そういうとアキラは家の中に入っていった。

私は家を眺めながら、アキラの家族にも幸せな時期があったんだろうな、と思いを馳せた。

家の外装は母親の趣味なのだろうか。庭には枯れたチューリップが散見される。

少し待っていと少し大きめの手提げカバンを持ってアキラが出てきた。パジャマや下着の替えだろう。

私は先導して自宅に向かう。道中、アキラは言葉に出さないものの少しわくわくした様子だったがそれを指摘するともう二度と私の前でわくわくしてくれないのではと思いやめた。


十五分ほど歩くと到着した。

私はいつも通り、引き戸を開く。


「ただいまー。」


「お、お邪魔します…。」


パタパタとスリッパの音を立てて祖母が台所から出てくる。


「月子ちゃん、おかえり。アキラちゃんは初めまして、あといらっしゃい。今日と明日はゆっくりしていってね。月子ちゃんの部屋に荷物置いて、二人でゆっくりしてるといいわ。夕食は佐々木さんも来るから騒がしくなるわよ。

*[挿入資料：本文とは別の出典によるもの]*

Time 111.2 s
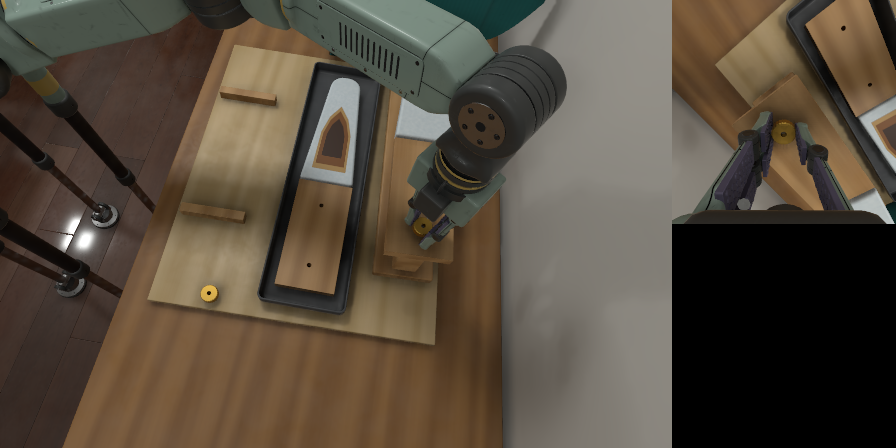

」


ふふふ、と楽しそうに笑う祖母。この笑顔を見れただけでもアキラを連れてきてよかった。

当のアキラは緊張でがちがちなのだが。

私はそんなアキラを引っ張って自分の部屋へ連れていく。部屋にはアキラ用の布団がもう用意されており祖母の手際の良さに驚いた。


「荷物、テキトーに置いていいよ。」


「うん、ありがとう。」


アキラは通学鞄と手提げカバンを部屋の隅に置く。


「月子のお祖母ちゃん、いい人そうだね。」


「うん。いい人だよ。」


私たちは並んで畳に座る。窓から心地良い風が入って来る。


「明るくて楽しそうで。月子は全然似てない。」


アキラは余計な一言を言う性格だと分かった。